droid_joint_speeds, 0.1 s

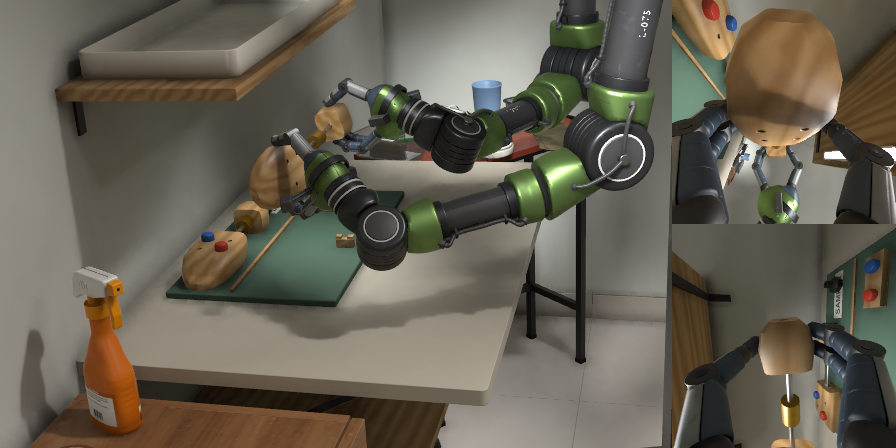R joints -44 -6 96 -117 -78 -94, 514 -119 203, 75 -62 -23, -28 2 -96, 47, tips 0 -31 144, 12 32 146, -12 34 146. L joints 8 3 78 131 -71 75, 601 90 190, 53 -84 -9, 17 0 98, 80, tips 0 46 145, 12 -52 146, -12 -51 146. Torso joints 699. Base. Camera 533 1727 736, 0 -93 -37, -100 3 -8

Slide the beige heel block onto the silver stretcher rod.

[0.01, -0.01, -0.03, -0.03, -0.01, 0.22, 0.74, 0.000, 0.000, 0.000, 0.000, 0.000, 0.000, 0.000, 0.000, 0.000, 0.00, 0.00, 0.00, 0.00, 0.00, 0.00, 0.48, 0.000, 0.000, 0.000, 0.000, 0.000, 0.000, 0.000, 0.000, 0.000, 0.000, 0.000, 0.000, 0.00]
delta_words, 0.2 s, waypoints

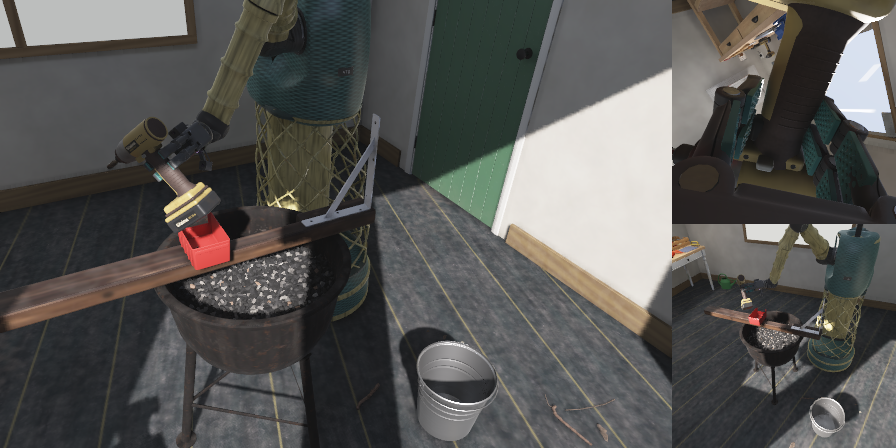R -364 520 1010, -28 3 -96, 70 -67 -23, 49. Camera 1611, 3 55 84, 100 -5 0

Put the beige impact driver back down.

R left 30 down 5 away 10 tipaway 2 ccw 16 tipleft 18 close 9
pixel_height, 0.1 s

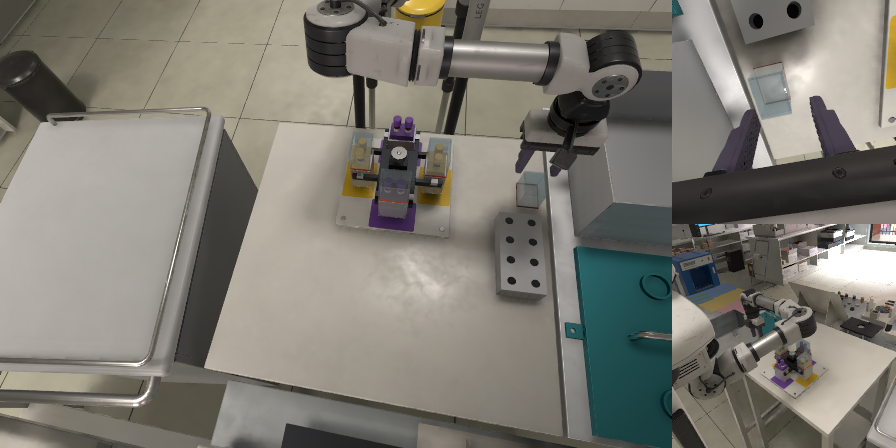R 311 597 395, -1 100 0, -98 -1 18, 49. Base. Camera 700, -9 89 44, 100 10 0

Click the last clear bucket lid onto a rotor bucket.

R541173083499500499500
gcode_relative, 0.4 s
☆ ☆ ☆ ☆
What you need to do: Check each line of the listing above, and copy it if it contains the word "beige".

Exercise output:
Slide the beige heel block onto the silver stretcher rod.
Put the beige impact driver back down.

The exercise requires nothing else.